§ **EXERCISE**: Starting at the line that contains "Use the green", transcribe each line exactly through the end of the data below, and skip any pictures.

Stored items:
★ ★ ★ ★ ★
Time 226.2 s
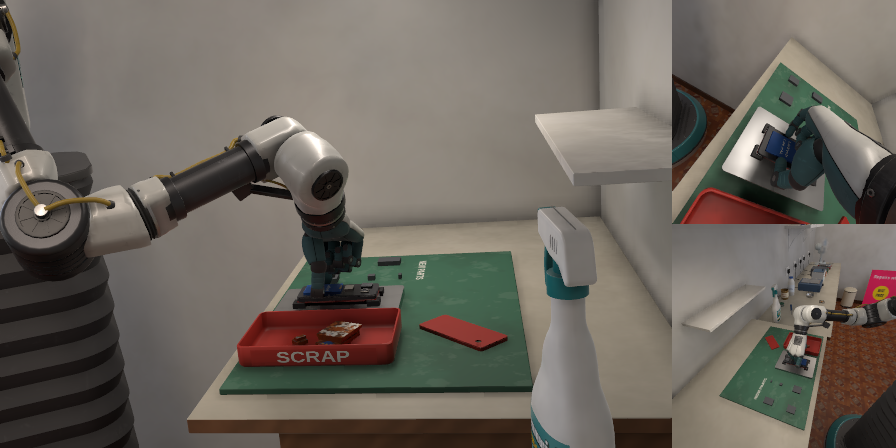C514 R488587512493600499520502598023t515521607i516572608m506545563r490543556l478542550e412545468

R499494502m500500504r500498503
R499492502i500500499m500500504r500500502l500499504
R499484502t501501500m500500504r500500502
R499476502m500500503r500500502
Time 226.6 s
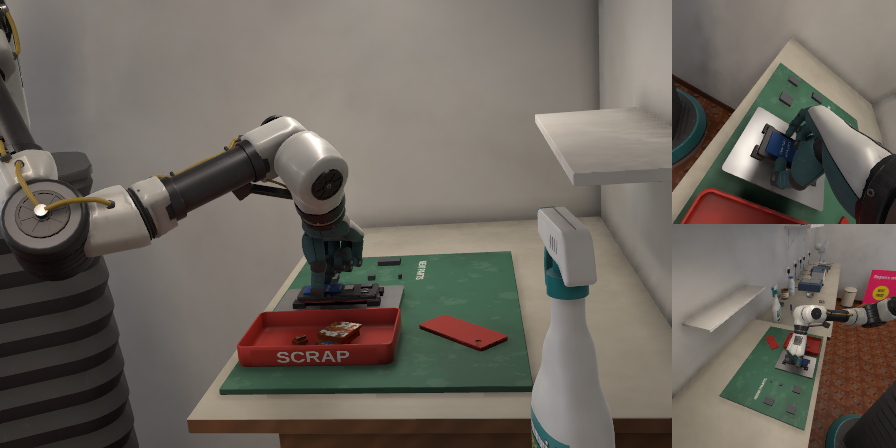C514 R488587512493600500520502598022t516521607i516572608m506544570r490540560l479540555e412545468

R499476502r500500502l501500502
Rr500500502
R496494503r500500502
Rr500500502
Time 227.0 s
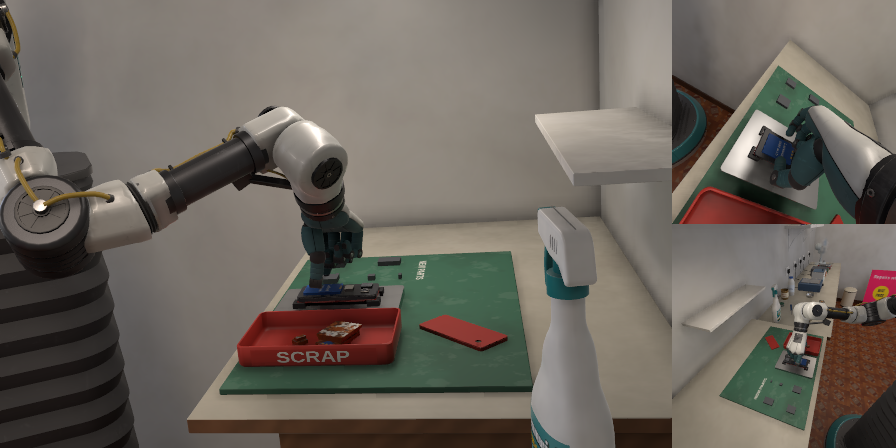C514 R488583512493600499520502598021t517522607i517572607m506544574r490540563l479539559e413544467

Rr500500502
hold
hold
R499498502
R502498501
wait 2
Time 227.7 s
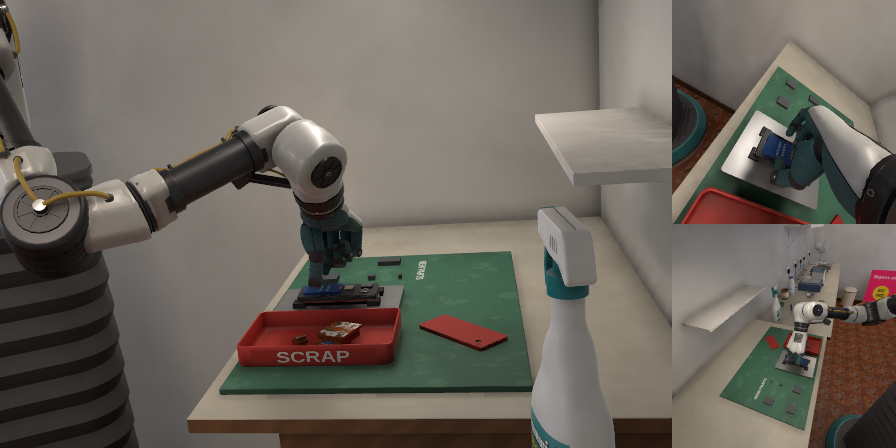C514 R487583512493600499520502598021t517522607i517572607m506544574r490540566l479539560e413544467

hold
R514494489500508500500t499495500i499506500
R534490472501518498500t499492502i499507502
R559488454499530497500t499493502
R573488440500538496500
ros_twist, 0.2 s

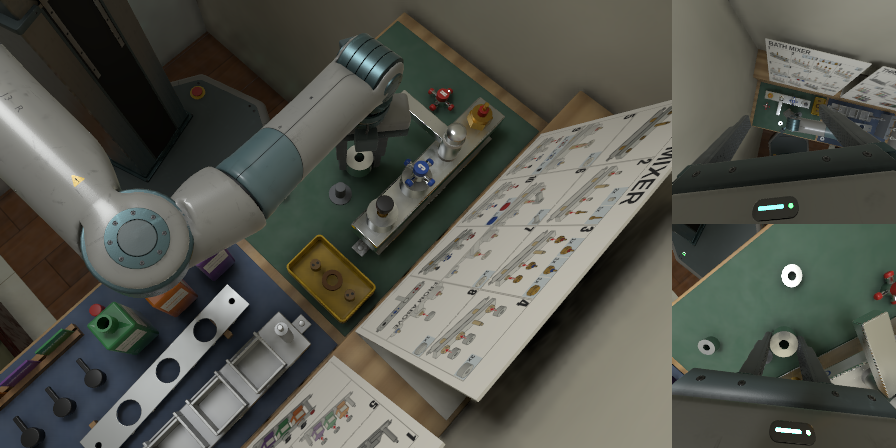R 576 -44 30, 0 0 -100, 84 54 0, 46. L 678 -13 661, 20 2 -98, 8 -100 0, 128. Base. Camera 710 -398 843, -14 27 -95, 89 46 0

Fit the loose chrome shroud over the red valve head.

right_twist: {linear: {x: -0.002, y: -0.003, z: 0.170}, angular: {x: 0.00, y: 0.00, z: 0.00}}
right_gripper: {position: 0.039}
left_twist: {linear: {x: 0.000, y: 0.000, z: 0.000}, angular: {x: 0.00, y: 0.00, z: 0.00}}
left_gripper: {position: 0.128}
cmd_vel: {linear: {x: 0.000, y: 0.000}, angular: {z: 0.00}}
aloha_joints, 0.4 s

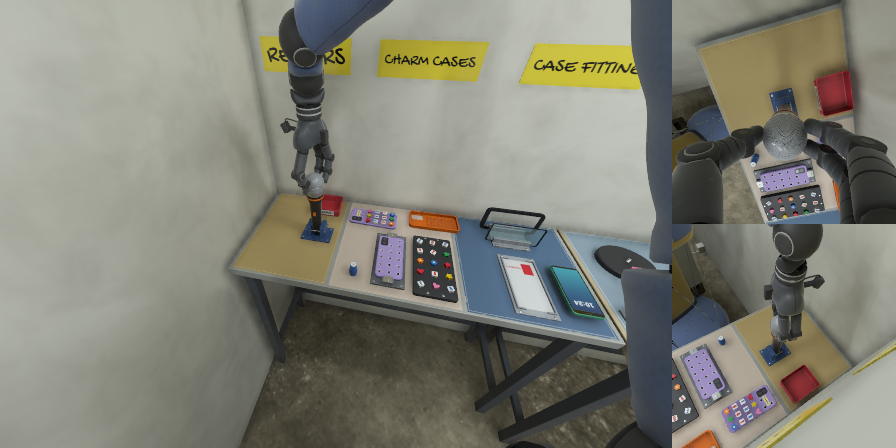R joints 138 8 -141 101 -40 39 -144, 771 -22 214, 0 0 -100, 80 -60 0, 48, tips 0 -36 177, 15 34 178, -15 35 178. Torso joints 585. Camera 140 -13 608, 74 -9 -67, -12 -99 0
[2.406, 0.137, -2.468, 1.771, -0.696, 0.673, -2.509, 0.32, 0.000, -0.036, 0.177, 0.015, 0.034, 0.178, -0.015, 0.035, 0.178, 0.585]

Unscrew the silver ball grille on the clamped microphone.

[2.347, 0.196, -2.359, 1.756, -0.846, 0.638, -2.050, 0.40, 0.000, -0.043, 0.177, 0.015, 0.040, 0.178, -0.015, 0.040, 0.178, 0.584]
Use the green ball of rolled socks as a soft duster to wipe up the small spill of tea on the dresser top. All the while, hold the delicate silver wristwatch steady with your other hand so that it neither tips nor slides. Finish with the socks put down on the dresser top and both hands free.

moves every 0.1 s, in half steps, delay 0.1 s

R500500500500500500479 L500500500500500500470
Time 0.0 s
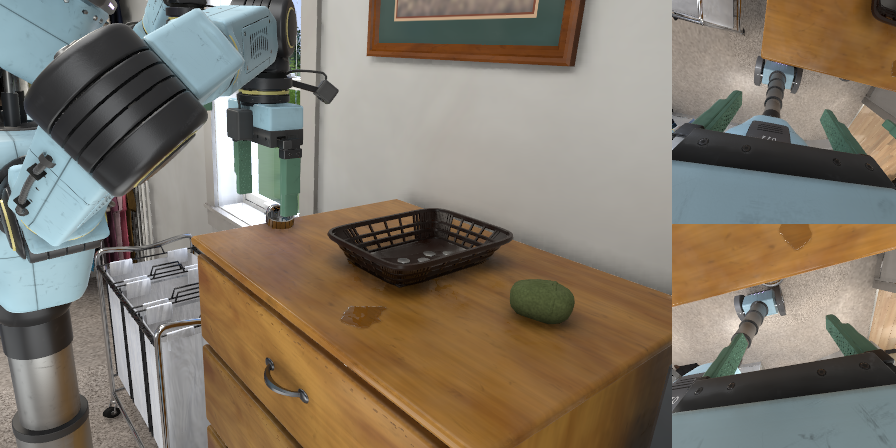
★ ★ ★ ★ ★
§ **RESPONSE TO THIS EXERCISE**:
Use the green ball of rolled socks as a soft duster to wipe up the small spill of tea on the dresser top. All the while, hold the delicate silver wristwatch steady with your other hand so that it neither tips nor slides. Finish with the socks put down on the dresser top and both hands free.

moves every 0.1 s, in half steps, delay 0.1 s

R500500500500500500479 L500500500500500500470
Time 0.0 s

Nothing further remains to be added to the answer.